The character of Scott G Douglas was acerbic and gruff and rough around the edges. He reflected my feelings on conformity against individuality in the military at the time. I was feeling out of context and alone in the sea of people doing a different thing. In the opening of the book, Scott G Douglas is walking around checking stasis tanks, surrounded by people. They are plugged into this whole other world that he couldn't access, and I felt the same. I wanted to be an artist, but I was a soldier. While the two can overlap, there's a lot of friction there.

There is a longing in Scott's journals throughout the piece because he misses that sense of community. At the time, while I was a part of something, I was so recently pulled out of my initial community. I left the trailer park for the army, and I, much like Scott, went on a path by myself, while everyone back home were plugged into this whole other world. Going on leave to see my family was always like crossing between two parallel dimensions, where the cultures are so vastly different.

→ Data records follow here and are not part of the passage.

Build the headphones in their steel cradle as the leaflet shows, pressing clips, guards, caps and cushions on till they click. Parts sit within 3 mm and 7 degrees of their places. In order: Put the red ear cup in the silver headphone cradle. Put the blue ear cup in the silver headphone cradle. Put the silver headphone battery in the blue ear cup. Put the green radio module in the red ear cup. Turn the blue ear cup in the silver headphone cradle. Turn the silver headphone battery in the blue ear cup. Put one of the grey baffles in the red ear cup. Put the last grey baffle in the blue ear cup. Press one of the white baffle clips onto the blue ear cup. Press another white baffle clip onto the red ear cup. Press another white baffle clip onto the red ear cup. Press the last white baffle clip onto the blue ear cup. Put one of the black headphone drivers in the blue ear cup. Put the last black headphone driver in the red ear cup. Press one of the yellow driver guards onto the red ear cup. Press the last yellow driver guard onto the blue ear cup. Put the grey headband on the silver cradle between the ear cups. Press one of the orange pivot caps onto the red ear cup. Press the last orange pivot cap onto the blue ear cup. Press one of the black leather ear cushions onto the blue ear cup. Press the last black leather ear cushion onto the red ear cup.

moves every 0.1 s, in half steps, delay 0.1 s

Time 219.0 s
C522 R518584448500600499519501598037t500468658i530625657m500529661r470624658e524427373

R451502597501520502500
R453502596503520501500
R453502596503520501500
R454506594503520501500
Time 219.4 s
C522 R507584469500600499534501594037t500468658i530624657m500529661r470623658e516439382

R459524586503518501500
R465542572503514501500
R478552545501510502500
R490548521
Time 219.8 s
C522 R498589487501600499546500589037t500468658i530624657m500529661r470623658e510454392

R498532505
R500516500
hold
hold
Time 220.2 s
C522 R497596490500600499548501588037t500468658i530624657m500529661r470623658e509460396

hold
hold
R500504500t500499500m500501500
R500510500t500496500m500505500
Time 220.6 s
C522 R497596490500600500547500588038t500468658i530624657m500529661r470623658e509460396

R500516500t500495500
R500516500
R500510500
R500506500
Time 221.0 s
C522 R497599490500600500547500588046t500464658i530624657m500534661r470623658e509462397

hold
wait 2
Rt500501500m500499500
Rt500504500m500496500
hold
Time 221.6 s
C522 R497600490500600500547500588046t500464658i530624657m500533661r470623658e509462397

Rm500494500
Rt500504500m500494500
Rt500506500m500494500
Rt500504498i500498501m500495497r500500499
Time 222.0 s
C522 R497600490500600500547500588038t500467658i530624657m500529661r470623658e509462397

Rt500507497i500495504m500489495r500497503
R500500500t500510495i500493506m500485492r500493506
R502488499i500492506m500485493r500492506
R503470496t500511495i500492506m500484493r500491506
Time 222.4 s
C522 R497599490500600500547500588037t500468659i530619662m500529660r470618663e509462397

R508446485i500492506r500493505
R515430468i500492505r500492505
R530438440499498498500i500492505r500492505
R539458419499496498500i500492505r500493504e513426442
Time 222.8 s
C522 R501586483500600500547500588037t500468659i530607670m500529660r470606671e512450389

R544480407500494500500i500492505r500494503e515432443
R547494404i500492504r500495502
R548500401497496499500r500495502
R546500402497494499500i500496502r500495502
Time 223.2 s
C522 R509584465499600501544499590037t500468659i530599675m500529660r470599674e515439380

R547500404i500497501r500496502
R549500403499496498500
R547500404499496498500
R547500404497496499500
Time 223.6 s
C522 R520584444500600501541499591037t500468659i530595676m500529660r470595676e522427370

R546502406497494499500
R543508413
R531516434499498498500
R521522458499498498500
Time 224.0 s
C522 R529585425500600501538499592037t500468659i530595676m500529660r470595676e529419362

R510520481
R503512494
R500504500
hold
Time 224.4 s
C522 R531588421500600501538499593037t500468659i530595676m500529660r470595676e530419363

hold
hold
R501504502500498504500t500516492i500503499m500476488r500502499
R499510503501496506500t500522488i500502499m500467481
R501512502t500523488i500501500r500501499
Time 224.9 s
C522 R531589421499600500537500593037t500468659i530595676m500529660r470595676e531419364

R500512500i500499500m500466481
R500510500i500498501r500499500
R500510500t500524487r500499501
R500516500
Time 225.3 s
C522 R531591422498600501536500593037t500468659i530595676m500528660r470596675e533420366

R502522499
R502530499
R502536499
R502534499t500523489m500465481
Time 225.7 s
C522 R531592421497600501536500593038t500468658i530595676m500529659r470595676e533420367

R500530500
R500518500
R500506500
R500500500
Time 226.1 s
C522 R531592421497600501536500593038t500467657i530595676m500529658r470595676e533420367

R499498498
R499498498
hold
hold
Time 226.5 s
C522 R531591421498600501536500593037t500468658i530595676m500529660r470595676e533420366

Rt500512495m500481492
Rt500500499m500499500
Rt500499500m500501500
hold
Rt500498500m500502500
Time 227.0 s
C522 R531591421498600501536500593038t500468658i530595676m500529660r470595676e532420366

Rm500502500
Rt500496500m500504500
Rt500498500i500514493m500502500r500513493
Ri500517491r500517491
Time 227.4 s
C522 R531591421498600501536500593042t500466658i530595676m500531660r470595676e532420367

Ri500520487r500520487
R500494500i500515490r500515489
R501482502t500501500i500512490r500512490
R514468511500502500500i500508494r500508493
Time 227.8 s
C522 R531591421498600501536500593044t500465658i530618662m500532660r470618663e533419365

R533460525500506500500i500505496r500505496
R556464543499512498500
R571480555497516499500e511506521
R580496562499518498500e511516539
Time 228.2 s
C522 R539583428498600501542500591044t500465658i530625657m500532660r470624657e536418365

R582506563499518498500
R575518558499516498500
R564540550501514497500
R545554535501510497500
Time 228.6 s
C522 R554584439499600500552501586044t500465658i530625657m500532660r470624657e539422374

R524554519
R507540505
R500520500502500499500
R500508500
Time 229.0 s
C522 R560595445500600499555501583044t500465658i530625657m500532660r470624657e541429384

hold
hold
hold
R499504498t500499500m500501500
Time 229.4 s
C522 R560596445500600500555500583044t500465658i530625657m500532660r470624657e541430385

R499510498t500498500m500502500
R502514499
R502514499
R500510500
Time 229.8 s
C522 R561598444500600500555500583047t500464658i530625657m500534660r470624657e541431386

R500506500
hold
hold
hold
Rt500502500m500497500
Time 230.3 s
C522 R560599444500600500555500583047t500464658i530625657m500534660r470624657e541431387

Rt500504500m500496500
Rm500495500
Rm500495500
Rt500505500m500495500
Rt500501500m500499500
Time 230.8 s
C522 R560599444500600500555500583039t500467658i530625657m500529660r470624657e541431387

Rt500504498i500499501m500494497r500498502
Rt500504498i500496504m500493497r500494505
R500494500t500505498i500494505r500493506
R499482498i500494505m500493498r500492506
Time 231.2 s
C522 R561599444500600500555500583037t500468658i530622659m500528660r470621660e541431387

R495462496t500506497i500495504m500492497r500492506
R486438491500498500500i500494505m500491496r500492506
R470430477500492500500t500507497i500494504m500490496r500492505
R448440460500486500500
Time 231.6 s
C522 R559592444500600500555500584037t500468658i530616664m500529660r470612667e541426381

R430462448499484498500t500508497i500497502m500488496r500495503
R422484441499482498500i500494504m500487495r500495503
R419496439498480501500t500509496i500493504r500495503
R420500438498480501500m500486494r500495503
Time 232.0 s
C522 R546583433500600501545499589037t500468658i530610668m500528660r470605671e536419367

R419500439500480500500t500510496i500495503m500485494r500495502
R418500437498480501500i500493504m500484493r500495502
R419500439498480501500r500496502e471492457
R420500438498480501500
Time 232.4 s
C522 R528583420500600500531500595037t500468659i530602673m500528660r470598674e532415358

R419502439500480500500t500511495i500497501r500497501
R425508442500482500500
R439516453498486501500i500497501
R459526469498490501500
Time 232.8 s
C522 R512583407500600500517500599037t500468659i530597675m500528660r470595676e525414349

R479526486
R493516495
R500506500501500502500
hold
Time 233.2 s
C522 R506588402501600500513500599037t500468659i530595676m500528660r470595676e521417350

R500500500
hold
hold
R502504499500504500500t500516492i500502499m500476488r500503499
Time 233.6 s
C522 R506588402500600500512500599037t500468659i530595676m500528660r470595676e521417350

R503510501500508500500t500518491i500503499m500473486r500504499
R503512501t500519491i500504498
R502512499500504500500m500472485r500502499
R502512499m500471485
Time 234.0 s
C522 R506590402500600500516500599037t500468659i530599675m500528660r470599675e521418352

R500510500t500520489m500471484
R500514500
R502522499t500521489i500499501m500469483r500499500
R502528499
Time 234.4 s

In the Forever Sleep, Scott would link up with his friends once a year and play beer pong and listen to Led Zeppelin. At Fort Gordon, while I had friends, what I was longing for was family. Scott's longs for community and doesn’t feel like he clicks with the community. There's a symbol of the status quo in the character of his therapist Shelby. She's supposed to be someone he talks to, and he just berates her.

 

But at the end of the story, he falls in love with her. The berating was a mask to cover his real feelings of isolation and longing to belong. Because for me, in that story she symbolized my resenting the status quo. I was felt very much alone a lot of the time, but also it was the most successful I had ever been. It's hard not to secretly love the thing that makes you a success and gives you status in the world. In the end, he marries Shelby. I think a lot of that is me not liking the conformity of the Army in those early first couple years but finding peace with it. If I could have some semblance of control, I could have some feeling of agency and ownership over the experience. That's what marrying Shelby meant; loving the Army on my own terms. Because at the end of the story, Scott has changed the status quo to a point where he can function with it symbiotically. He changed the status quo to fit him so he could be a part of it. Because that's what the end message of it was; the desire to be a part of it.